In the following September, Stephen invited Siegfried to come stay at Wilsford Manor, along with the Sitwells, Cecil Beaton, Rex Whistler, the Jungman sisters and a handful of other guests. At the evenings costume lunch: “Sassoon, sensing Tennant’s interest, talked a lot, his host’s eyes seldom off him.”   

 

“During a game of hide and seek, Stephen begged Siegfried to take him for a drive later and came at 3:00 am to Sasson’s room in his motoring clothes, his lips still bright pink with lipstick. They went to Stonehenge, about 12 miles, and stayed out till dawn, Siegfried writing in his diary that Stephen was making “the most passionate avowals and simply intoxicating my senses.” Almost running out of petrol on the way back, they crept in through the garden door before Tennant flitted away, his white shoes bright on the grass.
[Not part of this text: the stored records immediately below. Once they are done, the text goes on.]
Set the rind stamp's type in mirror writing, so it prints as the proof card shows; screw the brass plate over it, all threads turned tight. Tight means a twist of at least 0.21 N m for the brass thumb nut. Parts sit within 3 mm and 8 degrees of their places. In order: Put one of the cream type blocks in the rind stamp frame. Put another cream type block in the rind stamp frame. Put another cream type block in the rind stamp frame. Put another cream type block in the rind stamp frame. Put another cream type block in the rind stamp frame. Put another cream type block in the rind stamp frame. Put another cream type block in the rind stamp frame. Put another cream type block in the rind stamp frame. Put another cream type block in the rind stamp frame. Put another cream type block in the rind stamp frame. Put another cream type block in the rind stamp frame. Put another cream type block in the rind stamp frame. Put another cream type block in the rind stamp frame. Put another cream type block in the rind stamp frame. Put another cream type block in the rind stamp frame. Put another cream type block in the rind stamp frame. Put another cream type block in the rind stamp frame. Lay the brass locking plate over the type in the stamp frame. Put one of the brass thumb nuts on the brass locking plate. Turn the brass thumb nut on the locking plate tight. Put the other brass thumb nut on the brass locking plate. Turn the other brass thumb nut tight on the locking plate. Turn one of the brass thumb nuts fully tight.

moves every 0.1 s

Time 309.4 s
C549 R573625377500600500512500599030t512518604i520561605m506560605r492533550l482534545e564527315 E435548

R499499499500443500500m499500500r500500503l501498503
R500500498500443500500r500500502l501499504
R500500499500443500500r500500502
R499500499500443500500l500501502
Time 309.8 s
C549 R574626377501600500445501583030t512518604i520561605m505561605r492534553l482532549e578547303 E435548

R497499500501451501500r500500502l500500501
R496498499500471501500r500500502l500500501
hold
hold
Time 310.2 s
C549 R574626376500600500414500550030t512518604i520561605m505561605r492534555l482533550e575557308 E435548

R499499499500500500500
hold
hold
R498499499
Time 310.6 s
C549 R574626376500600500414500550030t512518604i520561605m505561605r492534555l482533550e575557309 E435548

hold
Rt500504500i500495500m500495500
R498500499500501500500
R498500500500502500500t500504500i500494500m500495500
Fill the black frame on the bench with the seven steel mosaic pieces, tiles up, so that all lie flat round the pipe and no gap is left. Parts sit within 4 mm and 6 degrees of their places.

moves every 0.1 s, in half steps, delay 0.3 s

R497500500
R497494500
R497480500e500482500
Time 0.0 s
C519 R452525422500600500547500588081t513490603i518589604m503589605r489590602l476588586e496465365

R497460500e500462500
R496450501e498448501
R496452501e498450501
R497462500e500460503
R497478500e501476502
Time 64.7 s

The next morning they drove together to London, Tennant asking Sassoon about his poetry and saying he had never been so happy..." Stephen later confessed that this new friendship with Siegfried left him ‘almost swooning with happiness.’

As the relationship developed, Sassoon describes taking another midnight stroll with Tennant, who wore only a silk dressing gown. Sassoon writes: "I can't control him (or myself) on such occasions." One passage in Stephen’s journal reads: "He put his mouth over mine crushing it - some kisses seem to draw the very soul out of one's body - his do mine. I feel all my heart swooning at the touch of his mouth - my soul dies a hundred million deaths when his face is on my face and neck."

 

Over the years during their relationship they travelled through Europe together and even collaborated on three pamphlets for Faber’s Ariel Poems, Stephen supplying illustrations alongside Siegfried’s poems. Stephen wrote of Siegfried: 

 

“I never tire of his face, his wonderful hands and beautiful expressive body… Sometimes his face is lined and ravaged and his eyes are bright and hollowly oriental, his frowning and brooding face is lovely too but best I love his clear still look which comes when we are in the woods - by our river, in pine scented mossy glades, or on hillsides in June sun and winds, then he is most wonderful.”